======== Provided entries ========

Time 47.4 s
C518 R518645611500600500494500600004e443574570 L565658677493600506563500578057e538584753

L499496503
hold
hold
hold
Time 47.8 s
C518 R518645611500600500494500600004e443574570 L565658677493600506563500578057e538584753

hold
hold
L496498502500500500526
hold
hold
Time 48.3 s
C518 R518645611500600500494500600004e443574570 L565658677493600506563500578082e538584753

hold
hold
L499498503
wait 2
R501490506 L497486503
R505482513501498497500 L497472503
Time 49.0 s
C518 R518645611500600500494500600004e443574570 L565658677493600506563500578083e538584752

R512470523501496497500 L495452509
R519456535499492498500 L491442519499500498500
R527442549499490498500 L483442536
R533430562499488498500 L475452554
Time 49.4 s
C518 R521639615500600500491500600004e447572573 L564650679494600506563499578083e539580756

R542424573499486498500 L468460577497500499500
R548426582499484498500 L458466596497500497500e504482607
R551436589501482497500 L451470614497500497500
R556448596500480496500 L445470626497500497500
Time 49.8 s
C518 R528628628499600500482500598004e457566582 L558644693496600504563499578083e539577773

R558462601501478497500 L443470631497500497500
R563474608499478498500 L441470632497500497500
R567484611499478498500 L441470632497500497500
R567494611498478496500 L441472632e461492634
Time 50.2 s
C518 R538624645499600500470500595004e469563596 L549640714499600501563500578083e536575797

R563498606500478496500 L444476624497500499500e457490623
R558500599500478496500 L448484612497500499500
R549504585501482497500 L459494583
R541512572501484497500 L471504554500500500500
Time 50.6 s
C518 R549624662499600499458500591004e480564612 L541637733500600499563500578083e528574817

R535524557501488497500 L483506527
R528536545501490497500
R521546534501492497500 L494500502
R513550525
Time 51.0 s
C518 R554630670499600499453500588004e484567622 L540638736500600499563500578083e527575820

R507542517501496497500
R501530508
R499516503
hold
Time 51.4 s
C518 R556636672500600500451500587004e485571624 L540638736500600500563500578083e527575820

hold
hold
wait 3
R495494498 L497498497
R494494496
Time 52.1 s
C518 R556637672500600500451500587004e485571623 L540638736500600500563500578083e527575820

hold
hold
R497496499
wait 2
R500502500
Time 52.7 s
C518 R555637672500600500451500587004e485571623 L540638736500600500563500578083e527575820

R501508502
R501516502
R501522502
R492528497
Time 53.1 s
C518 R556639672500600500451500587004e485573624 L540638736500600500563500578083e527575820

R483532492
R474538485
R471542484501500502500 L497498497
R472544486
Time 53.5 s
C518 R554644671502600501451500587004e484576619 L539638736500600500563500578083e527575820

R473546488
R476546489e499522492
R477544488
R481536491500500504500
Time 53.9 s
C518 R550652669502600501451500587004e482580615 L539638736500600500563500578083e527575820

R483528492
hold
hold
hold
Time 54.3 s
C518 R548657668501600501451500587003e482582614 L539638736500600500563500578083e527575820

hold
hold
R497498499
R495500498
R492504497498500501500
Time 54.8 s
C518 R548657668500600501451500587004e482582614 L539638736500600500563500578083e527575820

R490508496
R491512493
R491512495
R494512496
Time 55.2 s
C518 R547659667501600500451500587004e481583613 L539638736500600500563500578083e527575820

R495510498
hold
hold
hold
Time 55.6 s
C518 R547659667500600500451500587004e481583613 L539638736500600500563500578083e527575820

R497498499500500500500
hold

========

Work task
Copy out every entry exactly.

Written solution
Time 47.4 s
C518 R518645611500600500494500600004e443574570 L565658677493600506563500578057e538584753

L499496503
hold
hold
hold
Time 47.8 s
C518 R518645611500600500494500600004e443574570 L565658677493600506563500578057e538584753

hold
hold
L496498502500500500526
hold
hold
Time 48.3 s
C518 R518645611500600500494500600004e443574570 L565658677493600506563500578082e538584753

hold
hold
L499498503
wait 2
R501490506 L497486503
R505482513501498497500 L497472503
Time 49.0 s
C518 R518645611500600500494500600004e443574570 L565658677493600506563500578083e538584752

R512470523501496497500 L495452509
R519456535499492498500 L491442519499500498500
R527442549499490498500 L483442536
R533430562499488498500 L475452554
Time 49.4 s
C518 R521639615500600500491500600004e447572573 L564650679494600506563499578083e539580756

R542424573499486498500 L468460577497500499500
R548426582499484498500 L458466596497500497500e504482607
R551436589501482497500 L451470614497500497500
R556448596500480496500 L445470626497500497500
Time 49.8 s
C518 R528628628499600500482500598004e457566582 L558644693496600504563499578083e539577773

R558462601501478497500 L443470631497500497500
R563474608499478498500 L441470632497500497500
R567484611499478498500 L441470632497500497500
R567494611498478496500 L441472632e461492634
Time 50.2 s
C518 R538624645499600500470500595004e469563596 L549640714499600501563500578083e536575797

R563498606500478496500 L444476624497500499500e457490623
R558500599500478496500 L448484612497500499500
R549504585501482497500 L459494583
R541512572501484497500 L471504554500500500500
Time 50.6 s
C518 R549624662499600499458500591004e480564612 L541637733500600499563500578083e528574817

R535524557501488497500 L483506527
R528536545501490497500
R521546534501492497500 L494500502
R513550525
Time 51.0 s
C518 R554630670499600499453500588004e484567622 L540638736500600499563500578083e527575820

R507542517501496497500
R501530508
R499516503
hold
Time 51.4 s
C518 R556636672500600500451500587004e485571624 L540638736500600500563500578083e527575820

hold
hold
wait 3
R495494498 L497498497
R494494496
Time 52.1 s
C518 R556637672500600500451500587004e485571623 L540638736500600500563500578083e527575820

hold
hold
R497496499
wait 2
R500502500
Time 52.7 s
C518 R555637672500600500451500587004e485571623 L540638736500600500563500578083e527575820

R501508502
R501516502
R501522502
R492528497
Time 53.1 s
C518 R556639672500600500451500587004e485573624 L540638736500600500563500578083e527575820

R483532492
R474538485
R471542484501500502500 L497498497
R472544486
Time 53.5 s
C518 R554644671502600501451500587004e484576619 L539638736500600500563500578083e527575820

R473546488
R476546489e499522492
R477544488
R481536491500500504500
Time 53.9 s
C518 R550652669502600501451500587004e482580615 L539638736500600500563500578083e527575820

R483528492
hold
hold
hold
Time 54.3 s
C518 R548657668501600501451500587003e482582614 L539638736500600500563500578083e527575820

hold
hold
R497498499
R495500498
R492504497498500501500
Time 54.8 s
C518 R548657668500600501451500587004e482582614 L539638736500600500563500578083e527575820

R490508496
R491512493
R491512495
R494512496
Time 55.2 s
C518 R547659667501600500451500587004e481583613 L539638736500600500563500578083e527575820

R495510498
hold
hold
hold
Time 55.6 s
C518 R547659667500600500451500587004e481583613 L539638736500600500563500578083e527575820

R497498499500500500500
hold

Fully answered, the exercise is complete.